Bei Dressurwettbewerben kann man Stecknadeln fallen hören, beim Springreiten gibt es schon einmal Szenenapplaus, und beim Fahrsport brennt die Luft. In der großen Halle des Reit- und Fahrvereins St. Georg gab es beim 2. Oberurseler Hallencup keinen freien Platz mehr auf der Tribüne – und für die Zuschauer kein Halten mehr. Der Gastgeberverein, der keine Teilnehmer ins Rennen geschickt und sich aufs Organisieren beschränkt hatte, zählt zu den wenigen Reitvereinen, die das „F“ für Fahren noch zu Recht im Namen tragen.

Der RuF hatte sich mit dem Oberurseler Uwe Fuchs wieder einen Profi im Organisieren von Kutschturnieren und Parcourschef ins Boot geholt. Es gab fünf reguläre Prüfungen, alles kombinierte Hindernisfahrten mit Geländehindernissen für Ein- und Zweispänner für Ponys und Großpferde. Mit der fünften Prüfung wurde quasi Geschichte geschrieben: Kutschen-Biathlon, das gab’s zumindest in Deutschland noch nie. Acht Zweispänner waren am Start, wobei den Teams Freiwillige aus dem Publikum zugeordnet wurden. Wie beim Staffellauf musste der Fahrer nach Absolvieren des Parcours dem Helfer einen Klaps geben, der spurtete dann durch die Halle, hüpfte bäuchlings auf einen Biertisch, nahm das Laserpointer-Gewehr zur Hand und versuchte, wie beim Biathlon, fünf Scheiben zu treffen. Der Sieg ging an das Team Monika Prinz (PUK Schönbach) mit Miranda und Wups.

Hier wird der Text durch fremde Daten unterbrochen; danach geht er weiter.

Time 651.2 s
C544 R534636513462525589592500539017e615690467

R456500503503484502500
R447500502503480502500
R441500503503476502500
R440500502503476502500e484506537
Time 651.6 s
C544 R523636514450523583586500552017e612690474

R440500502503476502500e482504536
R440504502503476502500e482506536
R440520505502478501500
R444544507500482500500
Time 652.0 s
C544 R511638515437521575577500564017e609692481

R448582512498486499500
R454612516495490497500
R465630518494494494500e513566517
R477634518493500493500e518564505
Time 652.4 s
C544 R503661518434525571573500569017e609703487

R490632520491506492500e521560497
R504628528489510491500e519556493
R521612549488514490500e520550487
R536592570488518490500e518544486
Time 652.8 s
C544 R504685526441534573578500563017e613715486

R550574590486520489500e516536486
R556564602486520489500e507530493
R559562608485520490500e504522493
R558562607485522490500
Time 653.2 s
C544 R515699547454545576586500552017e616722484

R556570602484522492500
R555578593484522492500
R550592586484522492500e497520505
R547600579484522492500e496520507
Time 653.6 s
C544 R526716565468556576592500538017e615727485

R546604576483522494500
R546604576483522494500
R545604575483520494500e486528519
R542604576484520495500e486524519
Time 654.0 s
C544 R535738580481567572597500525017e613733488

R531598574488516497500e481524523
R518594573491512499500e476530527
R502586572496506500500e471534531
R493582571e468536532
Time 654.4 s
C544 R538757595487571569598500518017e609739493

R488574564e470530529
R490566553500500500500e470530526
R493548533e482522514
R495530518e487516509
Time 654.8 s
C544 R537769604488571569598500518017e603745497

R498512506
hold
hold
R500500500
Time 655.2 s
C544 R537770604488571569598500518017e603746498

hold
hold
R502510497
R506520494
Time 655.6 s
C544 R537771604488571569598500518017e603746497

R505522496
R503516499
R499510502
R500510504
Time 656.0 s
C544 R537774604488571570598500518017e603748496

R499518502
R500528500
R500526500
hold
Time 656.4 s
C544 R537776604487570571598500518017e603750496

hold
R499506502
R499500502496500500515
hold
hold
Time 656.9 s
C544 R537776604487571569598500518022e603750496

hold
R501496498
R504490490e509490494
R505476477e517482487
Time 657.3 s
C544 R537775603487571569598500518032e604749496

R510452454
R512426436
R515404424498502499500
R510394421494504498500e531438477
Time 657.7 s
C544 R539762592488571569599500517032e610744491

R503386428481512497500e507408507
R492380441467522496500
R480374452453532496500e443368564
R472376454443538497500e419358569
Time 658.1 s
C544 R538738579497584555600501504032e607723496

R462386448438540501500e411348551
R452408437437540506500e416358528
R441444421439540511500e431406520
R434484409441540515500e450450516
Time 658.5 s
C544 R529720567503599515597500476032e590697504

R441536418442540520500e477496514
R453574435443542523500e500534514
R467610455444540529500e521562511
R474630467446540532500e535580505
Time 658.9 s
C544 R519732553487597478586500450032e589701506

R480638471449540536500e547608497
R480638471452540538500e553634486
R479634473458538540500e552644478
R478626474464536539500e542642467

Spektakulär war auch das abschließende Vierspännerfahren mit Ponys: Vier Gespanne waren in zwei Umläufen am Start. Sieger wurde Sven Böcking (RFV Driedorf), der mit Ben, Betty, Hermine und Hesa offenbar genau das richtige Quartett an den Leinen hatte, sich nach 90,27 Sekunden im ersten Umlauf im Finale noch einmal knapp drei Sekunden abnahm und nach 87,53 Sekunden ins Ziel kam.

Der Beifahrer sagt an

Beim kombinierten Hindernisfahren sind nicht nur feste Hindernisse mehrfach zu durchfahren, sondern auch Kegelpaare, deren Abstand je nach Leistungsklasse etwa 20 bis 50 Zentimeter weiter ist als die Wagenspur. Der Beifahrer (Groom) ist nicht nur Ballast, er stabilisiert in schnellen Kurven die Kutsche durch Gewichtsverlagerung und sagt dem Fahrer häufig laut rufend die Linienführung beziehungsweise den Weg durch die Hindernisse an. Legt er sich auf die falsche Seite, kann das, wie im Vorjahr geschehen, die Fuhre zum Umkippen bringen. Hängt er sich auf der richtigen Seite zu weit aus dem Fenster, kann er unterwegs verloren gehen, was, wie jüngst einmal geschehen, zum Ausscheiden des Teams führt.